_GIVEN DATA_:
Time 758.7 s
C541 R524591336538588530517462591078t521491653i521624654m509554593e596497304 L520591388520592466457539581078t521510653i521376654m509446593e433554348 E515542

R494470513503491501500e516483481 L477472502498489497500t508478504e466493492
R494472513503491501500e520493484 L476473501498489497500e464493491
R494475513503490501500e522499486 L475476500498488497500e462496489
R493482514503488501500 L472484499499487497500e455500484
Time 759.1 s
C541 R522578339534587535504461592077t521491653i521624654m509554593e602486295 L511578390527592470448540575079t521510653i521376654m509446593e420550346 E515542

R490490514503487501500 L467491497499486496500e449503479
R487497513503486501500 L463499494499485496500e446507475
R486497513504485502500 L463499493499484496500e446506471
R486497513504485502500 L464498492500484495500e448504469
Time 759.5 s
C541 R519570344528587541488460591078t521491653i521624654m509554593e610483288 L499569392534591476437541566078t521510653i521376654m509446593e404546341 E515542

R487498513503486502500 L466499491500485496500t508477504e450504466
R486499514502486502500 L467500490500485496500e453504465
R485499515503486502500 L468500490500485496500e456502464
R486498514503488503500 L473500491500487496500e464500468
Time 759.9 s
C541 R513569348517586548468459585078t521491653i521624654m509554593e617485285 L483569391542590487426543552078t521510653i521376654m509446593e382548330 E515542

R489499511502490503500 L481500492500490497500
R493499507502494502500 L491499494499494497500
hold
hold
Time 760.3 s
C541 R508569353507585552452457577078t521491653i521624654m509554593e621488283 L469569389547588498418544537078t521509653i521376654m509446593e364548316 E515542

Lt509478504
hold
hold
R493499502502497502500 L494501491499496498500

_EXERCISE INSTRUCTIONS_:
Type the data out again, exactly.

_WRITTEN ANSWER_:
Time 758.7 s
C541 R524591336538588530517462591078t521491653i521624654m509554593e596497304 L520591388520592466457539581078t521510653i521376654m509446593e433554348 E515542

R494470513503491501500e516483481 L477472502498489497500t508478504e466493492
R494472513503491501500e520493484 L476473501498489497500e464493491
R494475513503490501500e522499486 L475476500498488497500e462496489
R493482514503488501500 L472484499499487497500e455500484
Time 759.1 s
C541 R522578339534587535504461592077t521491653i521624654m509554593e602486295 L511578390527592470448540575079t521510653i521376654m509446593e420550346 E515542

R490490514503487501500 L467491497499486496500e449503479
R487497513503486501500 L463499494499485496500e446507475
R486497513504485502500 L463499493499484496500e446506471
R486497513504485502500 L464498492500484495500e448504469
Time 759.5 s
C541 R519570344528587541488460591078t521491653i521624654m509554593e610483288 L499569392534591476437541566078t521510653i521376654m509446593e404546341 E515542

R487498513503486502500 L466499491500485496500t508477504e450504466
R486499514502486502500 L467500490500485496500e453504465
R485499515503486502500 L468500490500485496500e456502464
R486498514503488503500 L473500491500487496500e464500468
Time 759.9 s
C541 R513569348517586548468459585078t521491653i521624654m509554593e617485285 L483569391542590487426543552078t521510653i521376654m509446593e382548330 E515542

R489499511502490503500 L481500492500490497500
R493499507502494502500 L491499494499494497500
hold
hold
Time 760.3 s
C541 R508569353507585552452457577078t521491653i521624654m509554593e621488283 L469569389547588498418544537078t521509653i521376654m509446593e364548316 E515542

Lt509478504
hold
hold
R493499502502497502500 L494501491499496498500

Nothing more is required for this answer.